Encryption and Compression

General Discussion

Blubox uses a set of user-configurable compression filters to encode data stored within Blubox Archives. When data is imported into an Archive, Blubox detects the type of data being imported and compress that data using the best suited compression technique available. After compression takes place, the compressed data is then encrypted and written to the storage file where it remains compressed and encrypted until it is exported again. Data is always compressed before it is encrypted as the effects of encryption will counteract the effects of the compression. That is, compression works by identifying patterns within data while the purpose of encryption is to remove patterns from data.

When importing a file, Blubox will determine if the file is an image file or not. If it is an image file, Blubox will then use Image Compression according to the settings supplied by the user.  Blubox rasterizes the image before applying Image Compression. All other types of files are compressed using binary compression.

Binary Compression

By default, Blubox compresses file data using a binary compression algorithm provided by Xceed Software, Inc. (http://xceed.com). This type of compression attempts to identify recurring patterns within the data and replace them with unique, shorter patterns. The compressed data contains a dictionary of the original patterns and the corresponding replacement patterns. Decompression is then a matter of simply undoing those replacements found in the dictionary.

Since compressed data is made up of a number of short, unique patterns, re-compressing the same data often produces a negligible to undesired effect. The main benefit of binary compression is that it can be applied to any type of data; However, some types of data generally compress better than others. Text and document files compress well due to that they typically contain highly redundant sequences of values (i.e. words and sentences). A shortcoming of binary compression is that multimedia data (images, videos, music) usually contains a wide range of the seemingly random values which negate the effects of this type of compression. A truly random set of values would not compress at all as there would be no patterns for the compression mechanism to replace.

Image Compression

Different types of compression have been developed to exploit the unique properties of multimedia data. Two primary methods of compression for image data are DCT (Discrete Cosine Transform) and Wavelet which can achieve more effective compression than is possible through the use of binary compression. Essentially, image compression takes advantage of that fact that an image can be altered to a certain extent and still be recognizable as the same image to another person. The altered/compressed image therefore conveys the same information or meaning as the original image.

Blubox combines Wavelet and DCT-based image compression which operates by reducing a closely grouped set of pixels of a similar color to a set of pixels of the same exact color. By repeating this throughout an image, long patterns are formed by new blocks of same colored pixels, thereby making the image more suitable for compression. Image compression mechanisms are often configurable to control the point at which the algorithm determines if a group of pixels is similar enough to try to lump together into a single block. A very relaxed setting allows the compression to larger, more compressible blocks while stricter controls will tend to make smaller blocks. One can actually see this effect in certain images which are highly compressed. The decompressed image will display “artifacts” appearing as blocky edges and seemingly random splotches of color.

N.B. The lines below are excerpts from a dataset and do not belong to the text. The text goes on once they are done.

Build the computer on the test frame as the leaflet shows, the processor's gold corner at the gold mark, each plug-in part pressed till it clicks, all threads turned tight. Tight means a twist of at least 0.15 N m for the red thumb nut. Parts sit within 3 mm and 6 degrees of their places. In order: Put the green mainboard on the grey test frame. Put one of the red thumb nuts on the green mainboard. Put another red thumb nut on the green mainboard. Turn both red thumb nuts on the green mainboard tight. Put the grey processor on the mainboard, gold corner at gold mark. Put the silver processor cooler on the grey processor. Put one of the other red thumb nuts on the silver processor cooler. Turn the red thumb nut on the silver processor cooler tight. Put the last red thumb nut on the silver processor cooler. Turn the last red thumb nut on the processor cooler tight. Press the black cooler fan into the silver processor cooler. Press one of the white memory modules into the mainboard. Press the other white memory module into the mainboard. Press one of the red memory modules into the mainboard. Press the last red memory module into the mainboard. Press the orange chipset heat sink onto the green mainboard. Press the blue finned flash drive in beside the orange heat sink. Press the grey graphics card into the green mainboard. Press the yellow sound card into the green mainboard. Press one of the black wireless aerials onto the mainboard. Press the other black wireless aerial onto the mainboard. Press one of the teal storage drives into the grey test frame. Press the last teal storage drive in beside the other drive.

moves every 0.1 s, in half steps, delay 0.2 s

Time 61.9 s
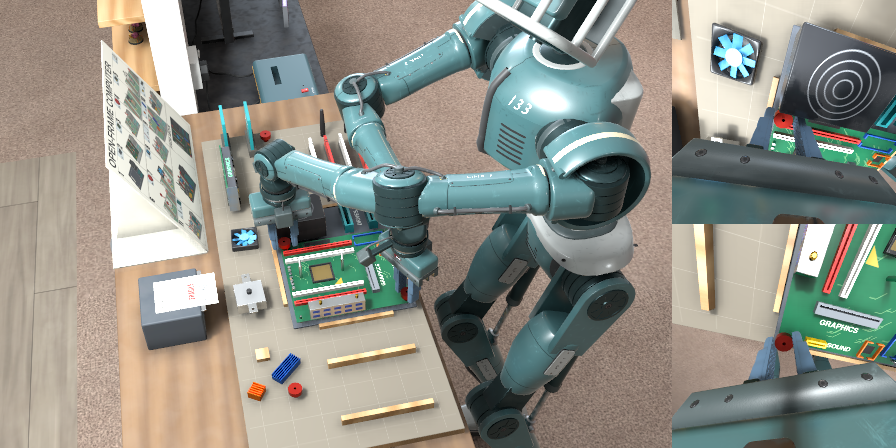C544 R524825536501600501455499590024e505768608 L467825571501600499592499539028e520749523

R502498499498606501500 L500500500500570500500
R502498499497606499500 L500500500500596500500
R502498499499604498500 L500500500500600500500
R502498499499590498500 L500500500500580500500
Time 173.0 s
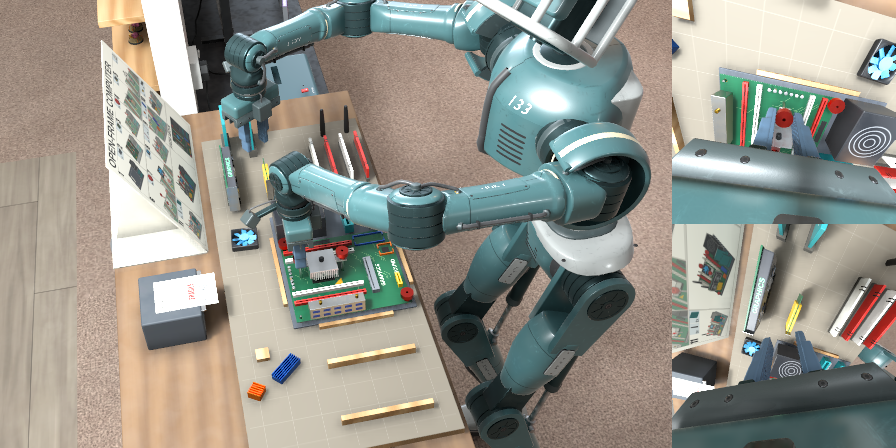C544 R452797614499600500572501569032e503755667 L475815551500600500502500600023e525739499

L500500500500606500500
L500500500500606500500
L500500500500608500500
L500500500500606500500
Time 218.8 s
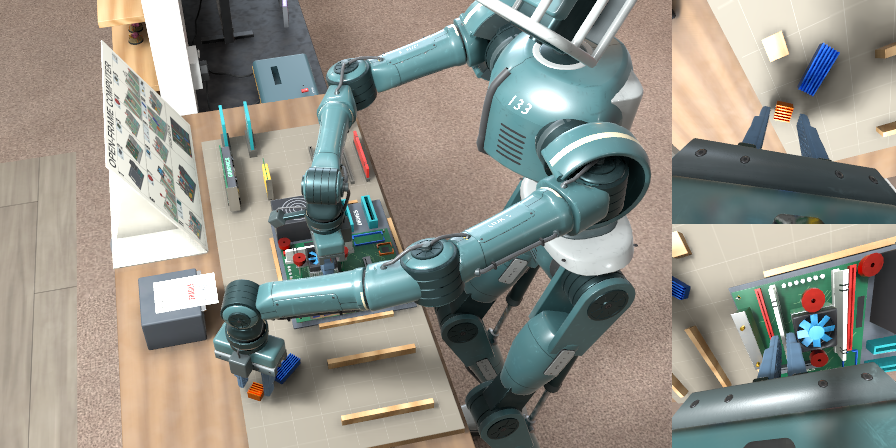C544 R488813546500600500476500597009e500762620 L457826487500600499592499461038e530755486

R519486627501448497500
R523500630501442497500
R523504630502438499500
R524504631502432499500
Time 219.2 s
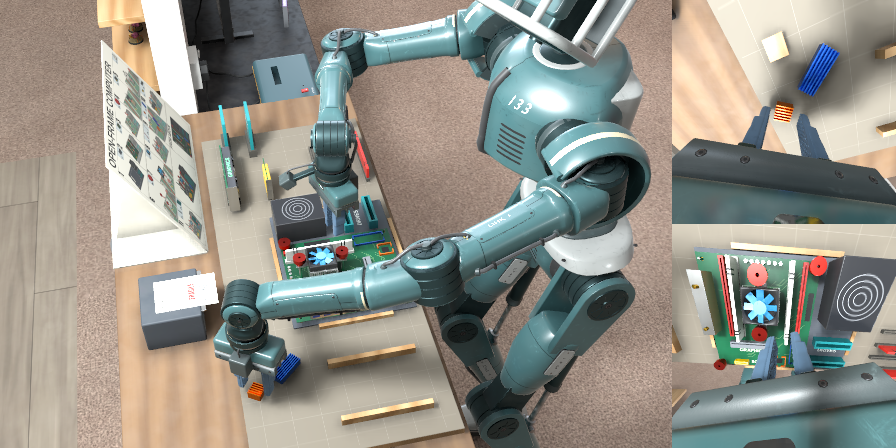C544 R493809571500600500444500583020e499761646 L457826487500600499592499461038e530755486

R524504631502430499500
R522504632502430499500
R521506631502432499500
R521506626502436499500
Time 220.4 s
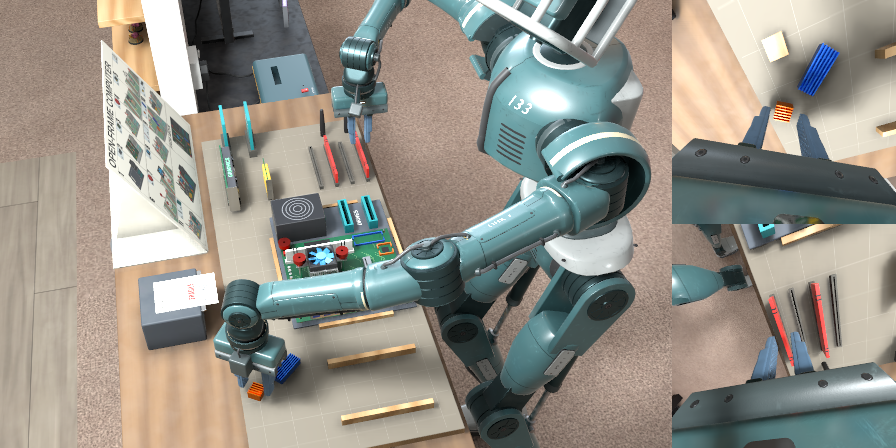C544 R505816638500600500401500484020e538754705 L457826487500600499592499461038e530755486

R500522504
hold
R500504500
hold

This type of image compression technique requires that a certain amount of information needs to be discarded from the image. This is called lossy compression because information is lost from the image during the compression process. In contrast, binary compression is inherently lossless as the decompressed data is always exactly the same as the original data.

Binary Encryption

Encryption is almost the opposite of compression. Compression relies upon repeated patterns within the data while encryption tries to remove all patterns from the data. The whole point of encryption is to produce data which conveys no immediate information and defies interpretation. The success of an encryption algorithm depends on that ability to distort data into an unrecognizable and pattern-less series of values.

Encryption algorithms typically operate by applying a mathematical transformation on the data it is encrypting. Additionally, a unique password or encryption key is supplied to the algorithm to be incorporated into the transformation. Given the same password or key, this process can be reversed through decryption to recover the original data. Due to the deterministic nature of mathematical operations, an encryption algorithm usually undergoes years of professional and academic scrutiny before it is accepted as a viable encryption mechanism.

The size of the encryption key used by an algorithm is often used to gauge the strength or protectiveness of that algorithm. The reasoning behind this is that there are more combinations of key values in longer keys than in shorter keys, thus making any single encryption key more difficult to guess using the brute force method (trying every possible key until the correct one is found). It is important to remember that the size of an encryption key is irrelevant if the underlying algorithm itself is faulty.

Blubox uses the TEA algorithm with a 256 bit (32 character) key.